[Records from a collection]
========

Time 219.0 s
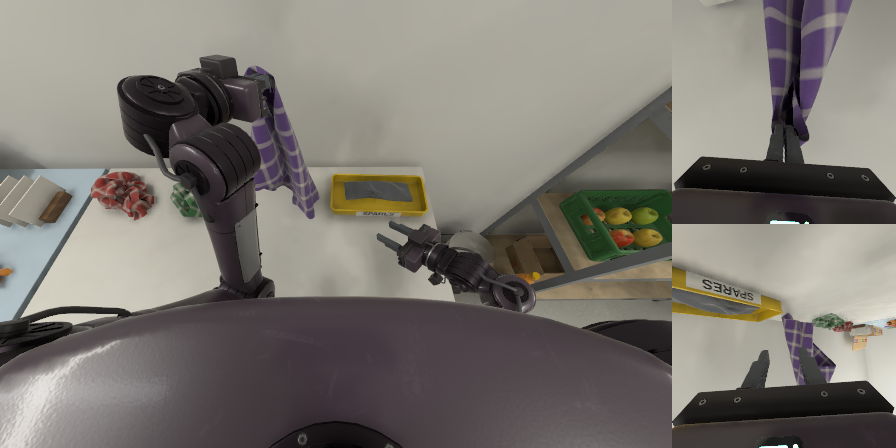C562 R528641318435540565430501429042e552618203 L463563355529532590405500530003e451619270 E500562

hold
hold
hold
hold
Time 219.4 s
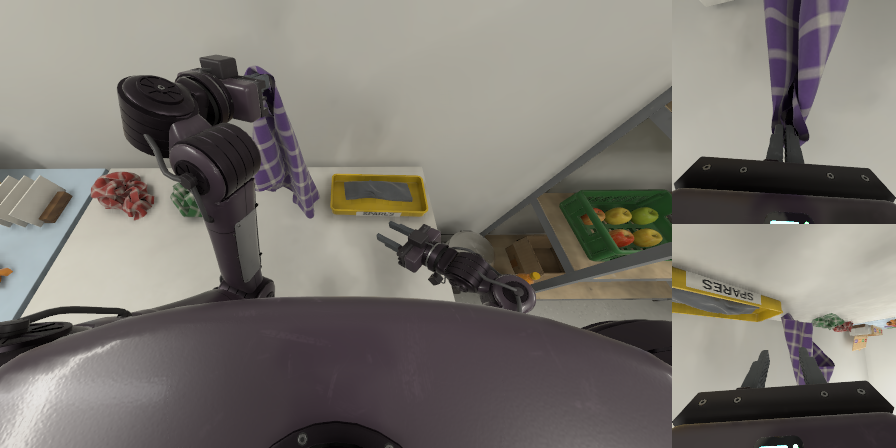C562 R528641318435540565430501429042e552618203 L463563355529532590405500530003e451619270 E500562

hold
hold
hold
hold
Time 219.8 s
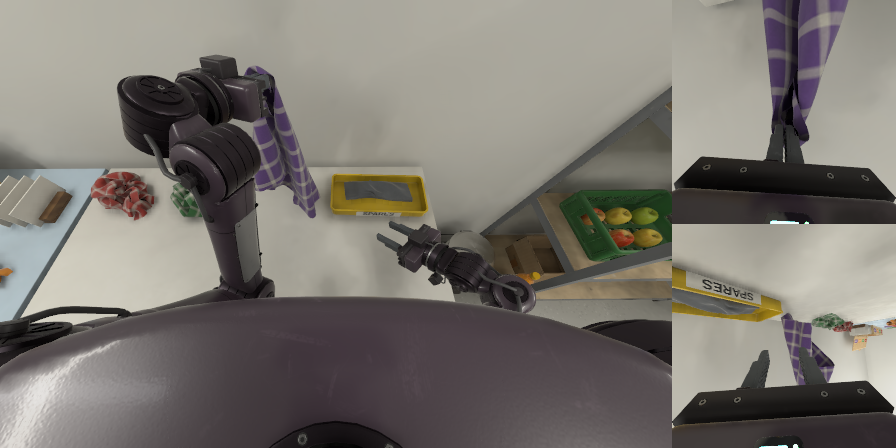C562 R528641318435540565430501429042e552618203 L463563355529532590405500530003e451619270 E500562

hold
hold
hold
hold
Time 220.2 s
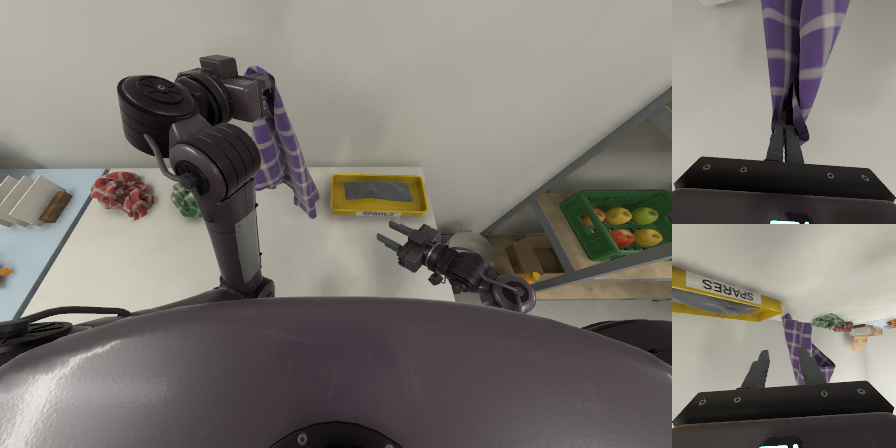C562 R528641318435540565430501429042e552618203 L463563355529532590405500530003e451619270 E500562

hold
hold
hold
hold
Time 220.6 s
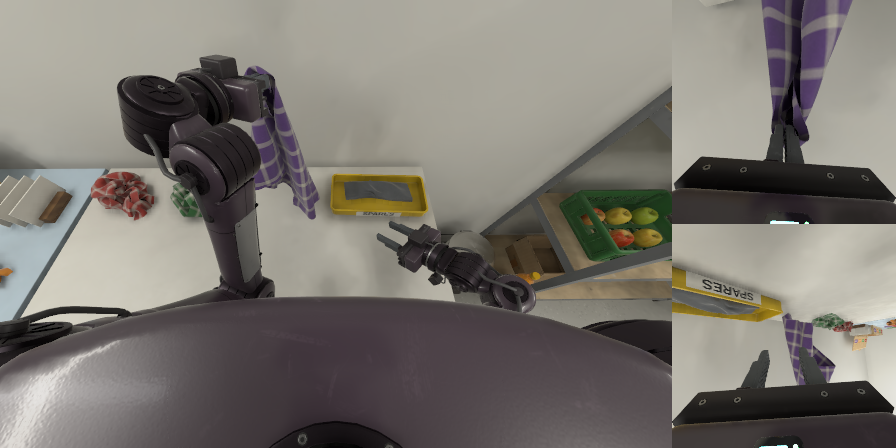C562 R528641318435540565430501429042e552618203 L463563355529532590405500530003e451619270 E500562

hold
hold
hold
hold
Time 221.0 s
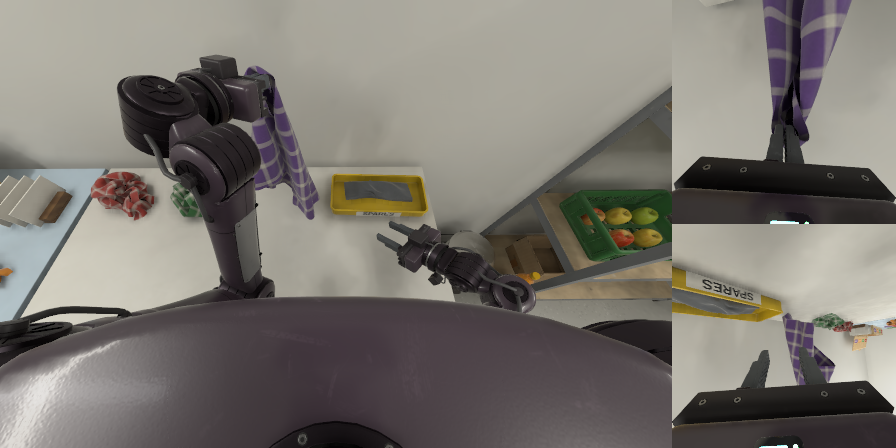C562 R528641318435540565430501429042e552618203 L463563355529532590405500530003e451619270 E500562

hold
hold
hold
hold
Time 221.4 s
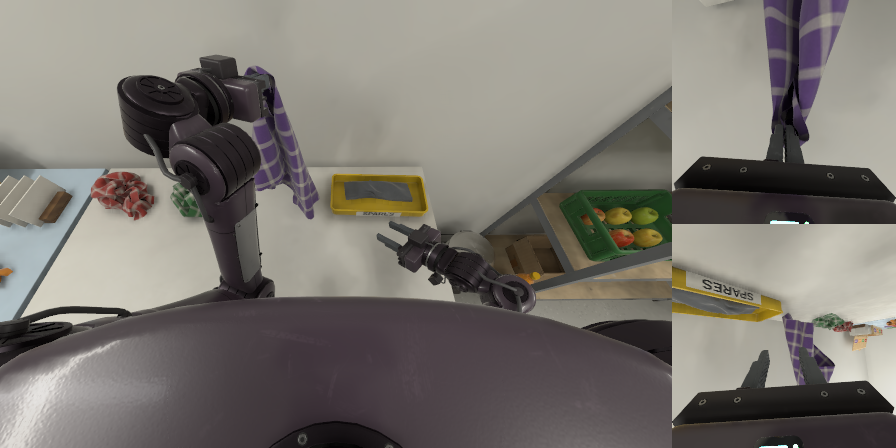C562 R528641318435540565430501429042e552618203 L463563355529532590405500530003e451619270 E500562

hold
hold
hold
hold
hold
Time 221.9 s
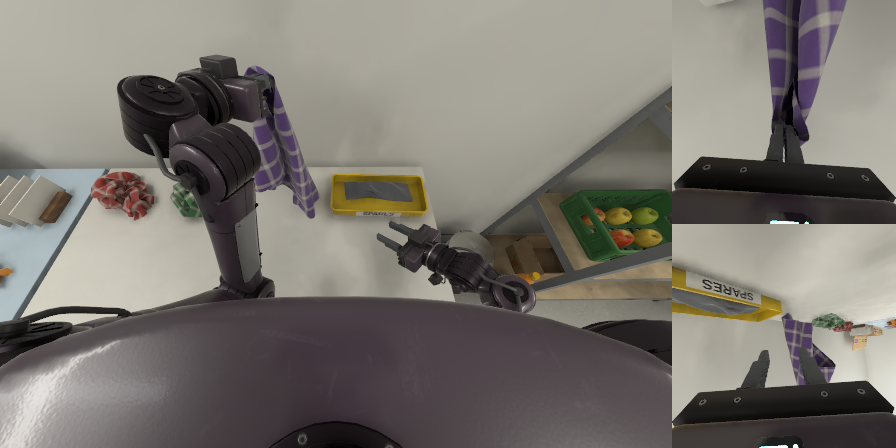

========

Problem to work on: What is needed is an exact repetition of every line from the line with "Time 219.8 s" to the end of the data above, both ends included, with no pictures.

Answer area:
Time 219.8 s
C562 R528641318435540565430501429042e552618203 L463563355529532590405500530003e451619270 E500562

hold
hold
hold
hold
Time 220.2 s
C562 R528641318435540565430501429042e552618203 L463563355529532590405500530003e451619270 E500562

hold
hold
hold
hold
Time 220.6 s
C562 R528641318435540565430501429042e552618203 L463563355529532590405500530003e451619270 E500562

hold
hold
hold
hold
Time 221.0 s
C562 R528641318435540565430501429042e552618203 L463563355529532590405500530003e451619270 E500562

hold
hold
hold
hold
Time 221.4 s
C562 R528641318435540565430501429042e552618203 L463563355529532590405500530003e451619270 E500562

hold
hold
hold
hold
hold
Time 221.9 s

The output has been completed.